Curious how other environments do this... DEV to Prod comparison

Grimlaking · May 9, 2018

Where I work in the specific area I work I need to be clear. We are considered very critical to my companies business.

One of the things we do to help us maintain up time is if we have a piece of hardware or software we need to run in production. We have the exact like in Development. We even did this with our VM infrastructure.

Before starting we got three small 20 core systems with 128 gig of ram each and a 12 TB dell storage setup to test on. Once it was decided we bought 3 hosts (going with 5 per VM cluster in Prod) of 38 core 512GB systems connected to a independent VNX5400 (each cluster using it's own hardware for redundancy's sake.)
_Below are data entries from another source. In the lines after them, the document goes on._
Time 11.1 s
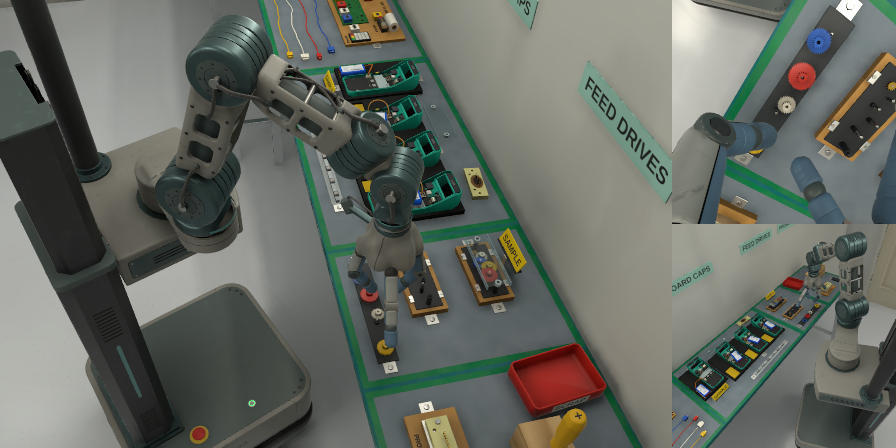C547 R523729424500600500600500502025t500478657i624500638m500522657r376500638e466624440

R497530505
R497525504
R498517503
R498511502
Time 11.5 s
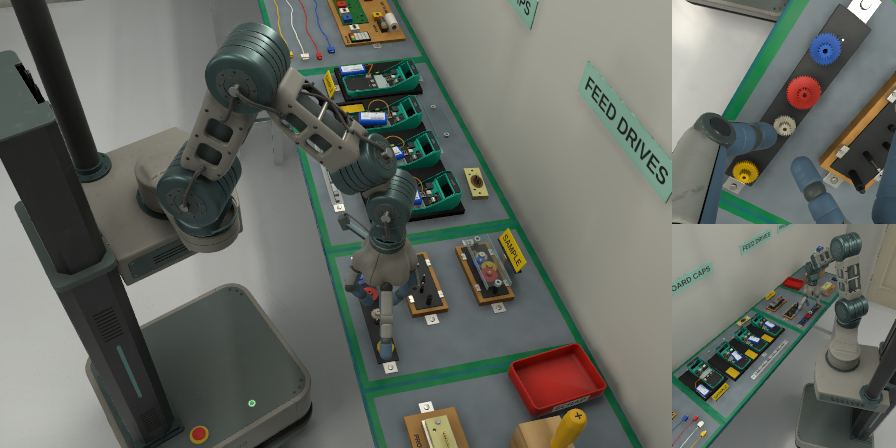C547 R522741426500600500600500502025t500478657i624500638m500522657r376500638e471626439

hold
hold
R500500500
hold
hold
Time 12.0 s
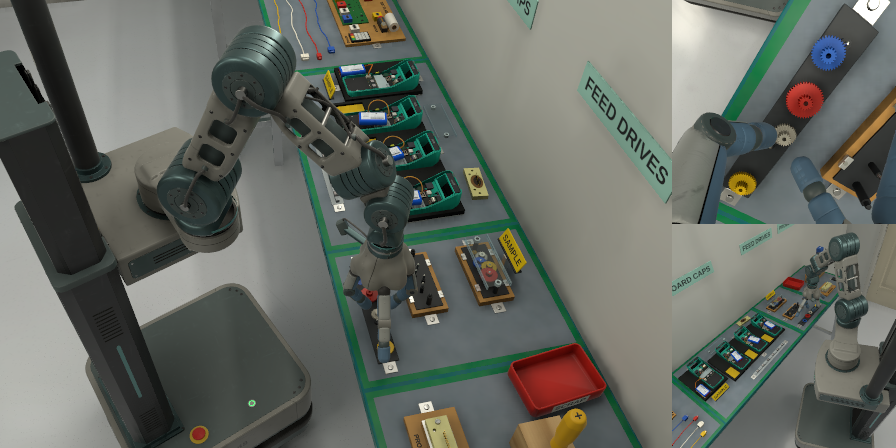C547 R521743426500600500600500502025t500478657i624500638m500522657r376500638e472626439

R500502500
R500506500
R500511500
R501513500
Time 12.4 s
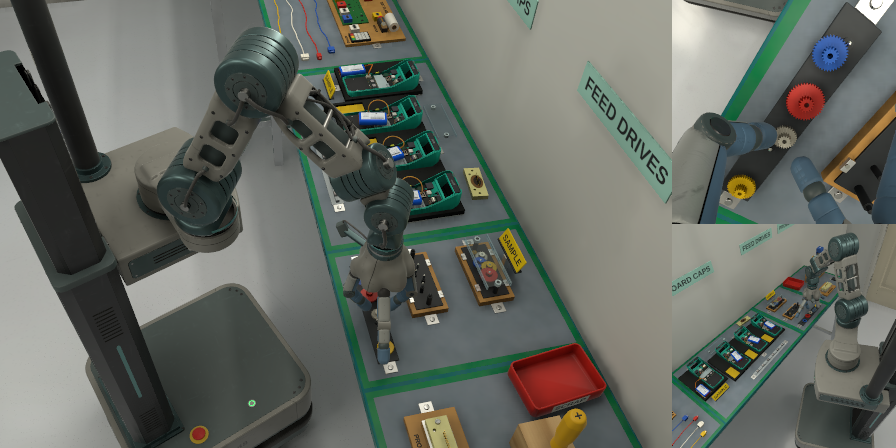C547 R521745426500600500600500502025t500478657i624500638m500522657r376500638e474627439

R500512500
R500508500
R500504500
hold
I'm getting the impression I'm rather lucky we have a group that does this for our servers and infrastructure and most places are not allowed the freedom/budget to do this sort of thing.

Or am I way off base here?

cjcox · May 9, 2018

Not off base, not sure of your capacity needs though. Personally, I would have gone with 3 separate storage systems per cluster (choosing something cheaper than the expensive VNX5400). But that's me.

Grimlaking · May 9, 2018

Cjcox, out of curiosity, why would you want 3 different storage solutions per cluster? Our VNX is setup with fastcache (for our pool) some SSD, and the rest 15k RPM SAS drives.

Vengance_01 · May 10, 2018

You are right. At my old job our main hardware was ucs b200 blades with various configs due to different generations. Storage was all flash with some sas NetApp array. Our test or Dev if you could call it that we're old hp blade chassis and old mostly sata with some sas. You guys did it right but not everyone has the budget to do it right.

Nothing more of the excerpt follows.